Method 1: adjusting the Kobo configuration file

A reddit user however found a solution . This solution was suggested for another Kobo version, but also works for my Clara HD. I summarize the solution here for completeness:

  1. Connect your Kobo to your computer.
  2. Find and open “Kobo eReader.config” in the Kobo drive. Mine is at /.kobo/Kobo/, relative to the root of your Kobo e-reader.
  3. Add the following code, including the newline. This section is brand new, so it’s probably easiest to just add it at the bottom of the file:
[FeatureSettings]
ExportHighlights=true
  1. Eject Kobo and boot it up.
  2. This adds another option in the menu that is available when reading books, namely to “Export highlights” under the “Notes” tab. After entering a filename the annotations will be saved to the root directory of the Kobo.

The export function produces a plain text file, starting with the title of the book, followed by a separate paragraph for each annotation. Notes are displayed in a similar manner, as such:

The original citation goes here
Note: this is my smart comment 

And voila! With this method you have fast access to all your annotations in an open text format, so you can directly use it in an editor of your choice.

Method 2: customize the exporting to your own needs by parsing the annotation files

However, if for some reason you want to export your annotations in a different manner, then you can always find the full xhtml markup with all annotations at “/Digital Editions/Annotations/books/". If we inspect it, we see that the xhtml does not really contain much more relevant information than we already exported.
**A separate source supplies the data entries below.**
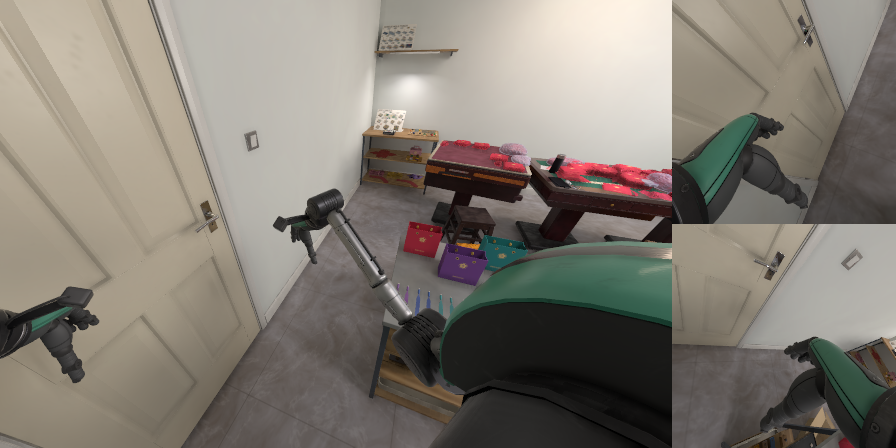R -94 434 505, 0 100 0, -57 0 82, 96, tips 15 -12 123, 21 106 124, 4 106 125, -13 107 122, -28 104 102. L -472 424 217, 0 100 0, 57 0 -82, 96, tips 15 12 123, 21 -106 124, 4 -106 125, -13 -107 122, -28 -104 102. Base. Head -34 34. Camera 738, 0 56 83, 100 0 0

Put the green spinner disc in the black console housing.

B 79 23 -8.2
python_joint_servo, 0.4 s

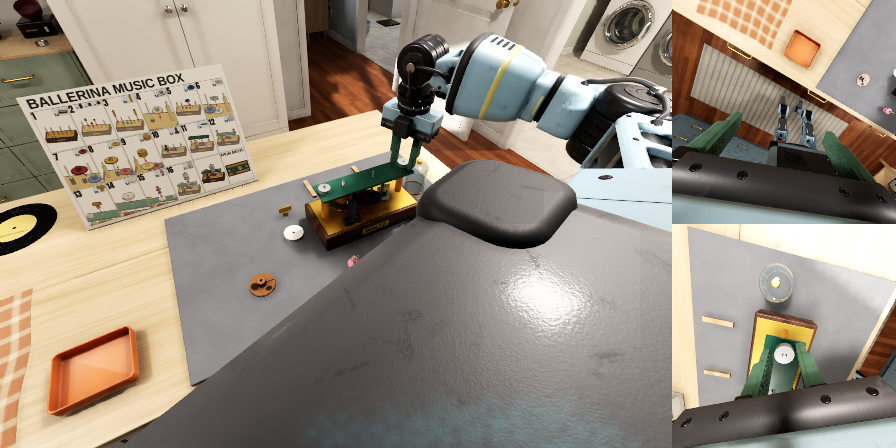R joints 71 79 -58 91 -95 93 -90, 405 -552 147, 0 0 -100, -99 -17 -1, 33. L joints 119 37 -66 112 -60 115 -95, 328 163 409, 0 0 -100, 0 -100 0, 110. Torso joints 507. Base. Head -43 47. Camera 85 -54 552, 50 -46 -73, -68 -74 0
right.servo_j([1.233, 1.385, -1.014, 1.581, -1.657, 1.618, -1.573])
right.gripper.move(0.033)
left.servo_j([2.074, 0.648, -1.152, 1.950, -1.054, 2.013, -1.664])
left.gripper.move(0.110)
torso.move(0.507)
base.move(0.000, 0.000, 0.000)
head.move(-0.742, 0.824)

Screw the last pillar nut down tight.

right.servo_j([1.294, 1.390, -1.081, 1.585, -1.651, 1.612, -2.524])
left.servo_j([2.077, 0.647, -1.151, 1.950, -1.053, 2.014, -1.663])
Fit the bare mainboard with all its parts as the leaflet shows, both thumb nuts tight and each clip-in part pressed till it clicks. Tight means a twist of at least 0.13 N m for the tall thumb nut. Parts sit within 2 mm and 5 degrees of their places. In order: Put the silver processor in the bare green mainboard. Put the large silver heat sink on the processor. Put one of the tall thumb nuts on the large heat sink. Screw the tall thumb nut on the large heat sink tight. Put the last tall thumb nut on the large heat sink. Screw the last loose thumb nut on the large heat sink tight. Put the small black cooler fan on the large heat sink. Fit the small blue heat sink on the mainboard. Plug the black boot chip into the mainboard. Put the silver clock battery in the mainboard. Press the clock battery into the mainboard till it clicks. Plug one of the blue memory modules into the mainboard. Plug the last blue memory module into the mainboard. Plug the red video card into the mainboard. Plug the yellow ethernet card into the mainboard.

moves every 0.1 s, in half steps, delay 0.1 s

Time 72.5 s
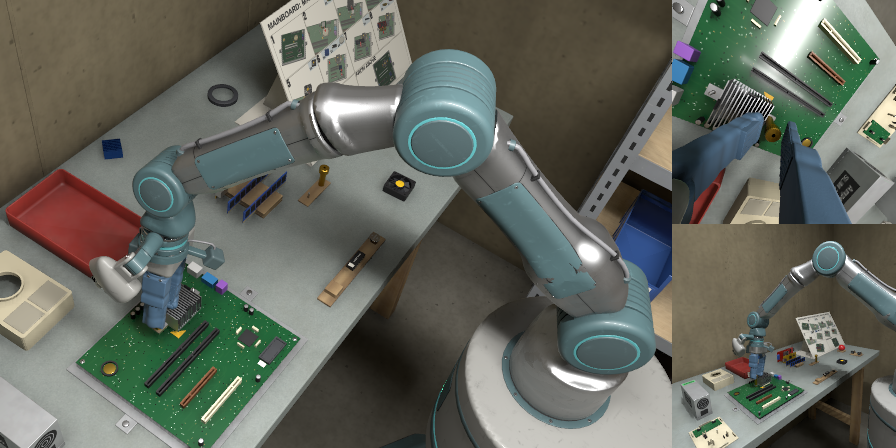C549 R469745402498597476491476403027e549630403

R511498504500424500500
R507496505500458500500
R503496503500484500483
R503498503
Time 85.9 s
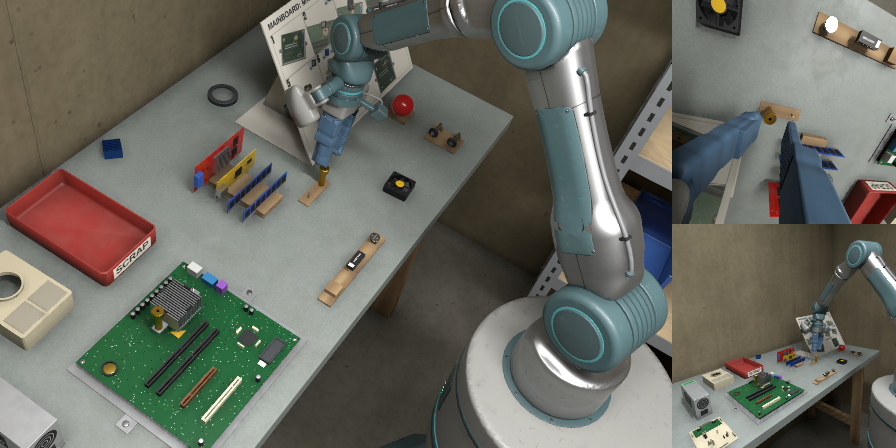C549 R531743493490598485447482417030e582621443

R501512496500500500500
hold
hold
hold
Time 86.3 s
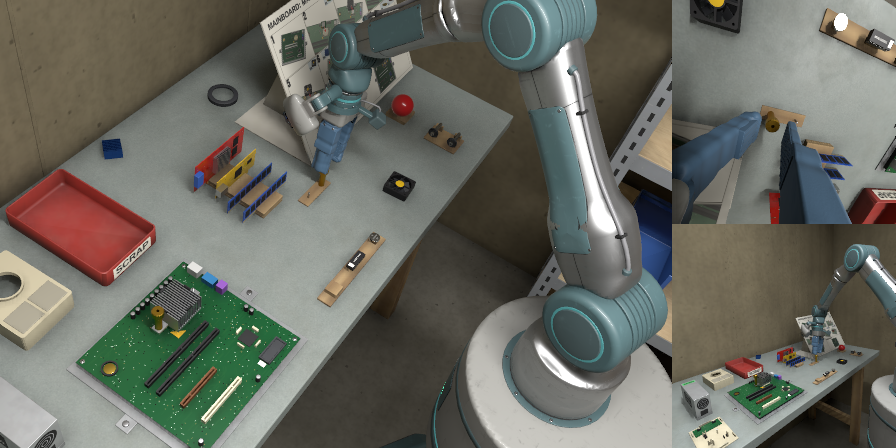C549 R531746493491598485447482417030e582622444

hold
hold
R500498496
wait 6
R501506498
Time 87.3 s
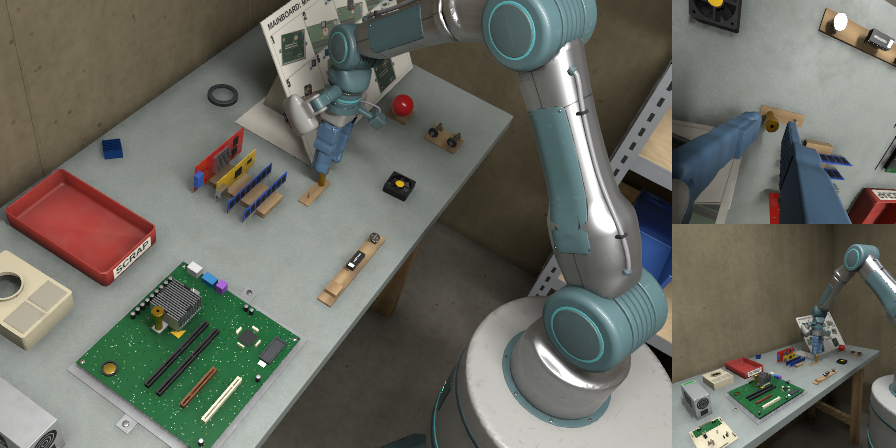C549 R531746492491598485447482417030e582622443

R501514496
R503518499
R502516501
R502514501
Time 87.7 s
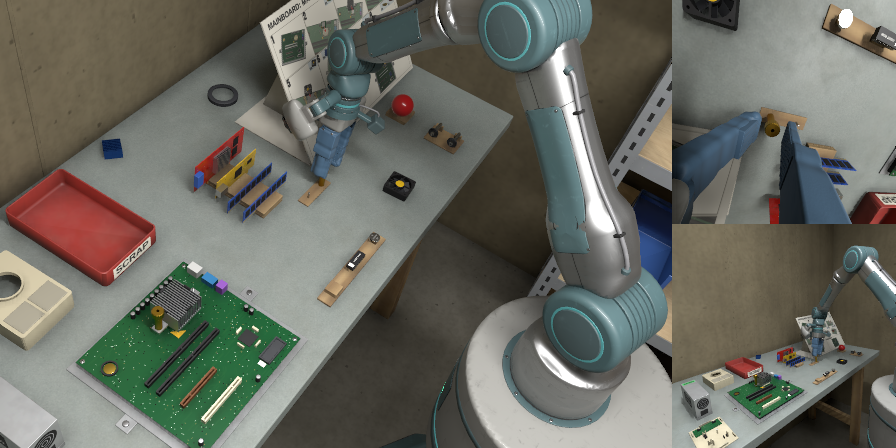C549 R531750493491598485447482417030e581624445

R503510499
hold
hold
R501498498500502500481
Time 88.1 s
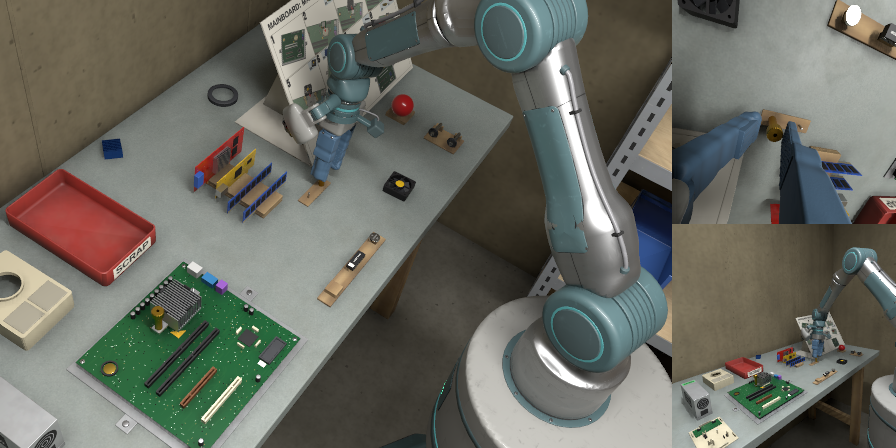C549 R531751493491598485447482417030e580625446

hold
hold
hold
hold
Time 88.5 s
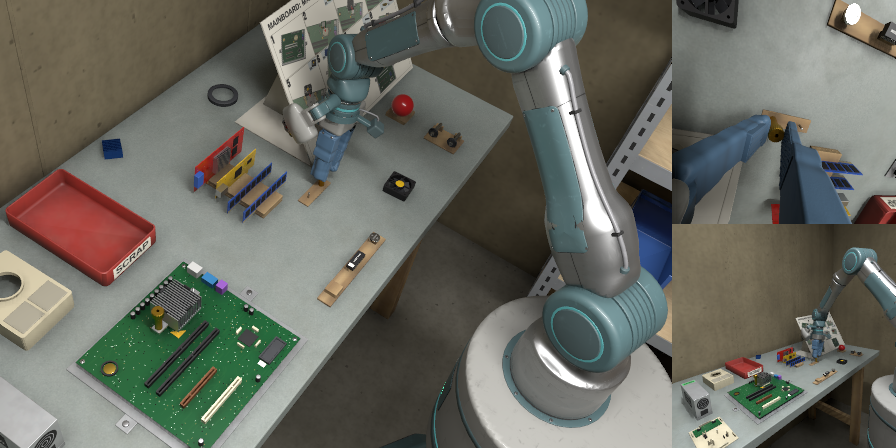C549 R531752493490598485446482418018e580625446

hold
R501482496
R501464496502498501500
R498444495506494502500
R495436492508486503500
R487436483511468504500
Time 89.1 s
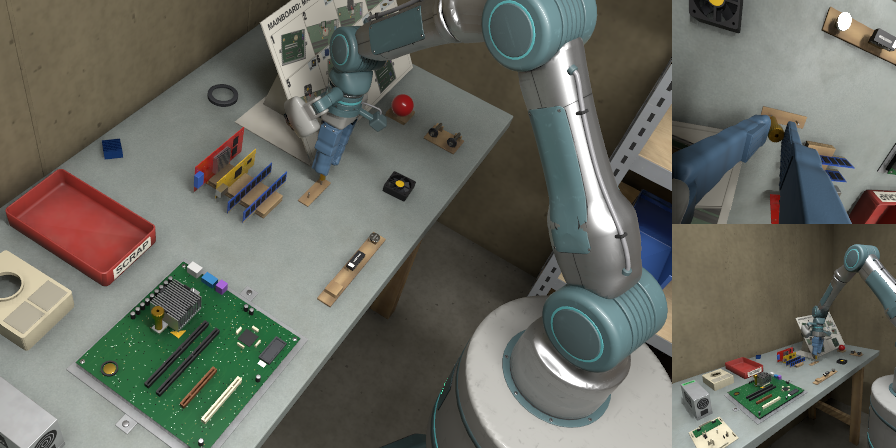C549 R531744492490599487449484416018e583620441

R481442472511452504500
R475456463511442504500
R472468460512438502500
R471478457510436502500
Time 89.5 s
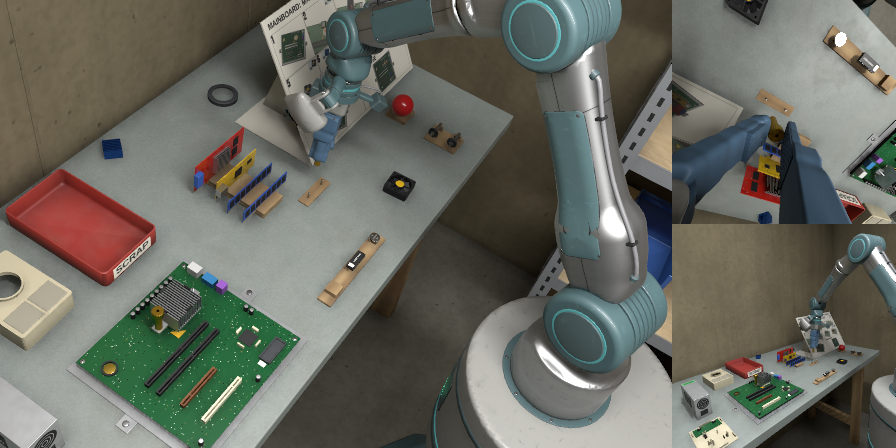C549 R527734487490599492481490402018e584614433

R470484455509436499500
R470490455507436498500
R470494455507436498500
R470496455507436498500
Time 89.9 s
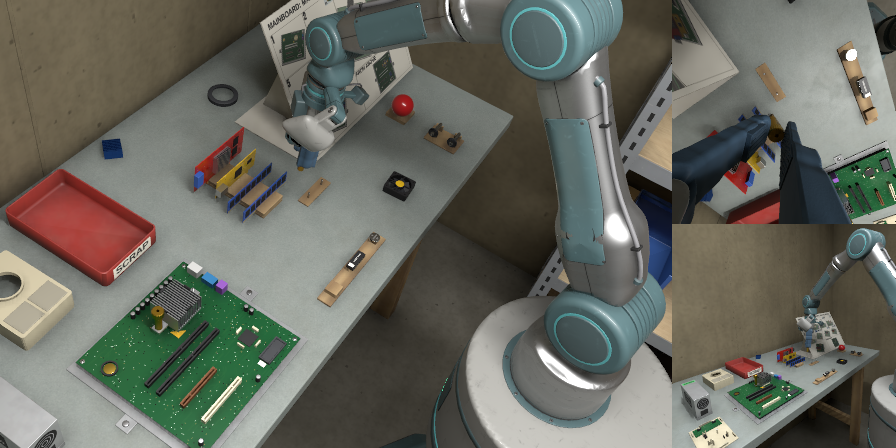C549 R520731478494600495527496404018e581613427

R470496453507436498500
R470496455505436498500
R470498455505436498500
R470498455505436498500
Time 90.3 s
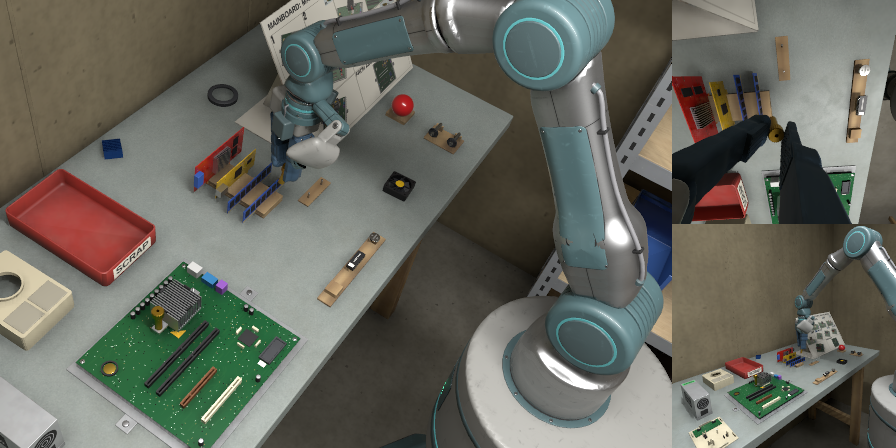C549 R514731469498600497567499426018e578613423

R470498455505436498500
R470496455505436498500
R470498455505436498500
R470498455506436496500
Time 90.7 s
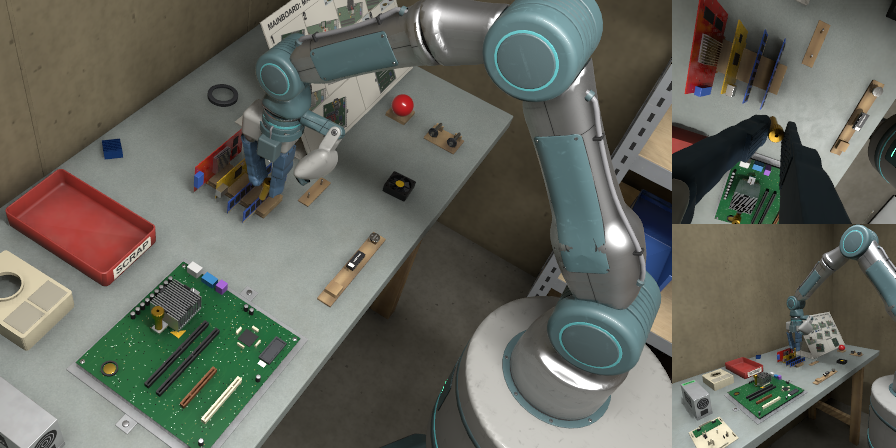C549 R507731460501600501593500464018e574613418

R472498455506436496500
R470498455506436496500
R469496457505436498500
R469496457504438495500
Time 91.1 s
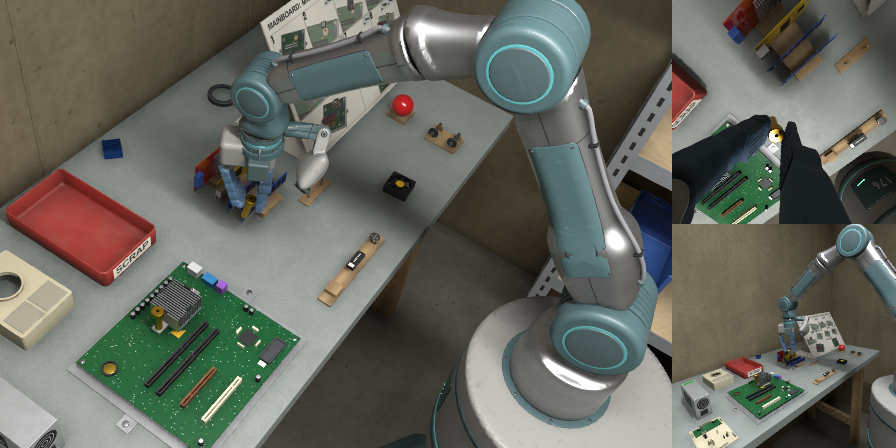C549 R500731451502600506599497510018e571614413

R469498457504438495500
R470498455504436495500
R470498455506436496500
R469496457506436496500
Per annotation, we also have the date at which we made the annotiation, as well as some non-human-readable identifiers. Having the date of an annotation is not essential, but if you intend to archive your notes, dates would give insight in your lecture of for example a few years back, and add some flexibility. One could for example later sort the notes on date to distinguish notes from a first and a second reading.

What I would have liked to include in my export was some more structure, for example grouping notes by chapter. What I also think is weird with the default export, is that the author of the book is never listed, and neither is the publisher of the book, which is handy for later reference. Another argument for writing our own “export function” is the possibility of immediately using a specific output format of choice. For example, I currently store my notes in Markdown on Github, so we could export the notes immediately using Markdown syntax. Another idea is to at least number the annotations, given the absence of an ordering in chapters and the unavailability of a meaningful page numbering with the epub format.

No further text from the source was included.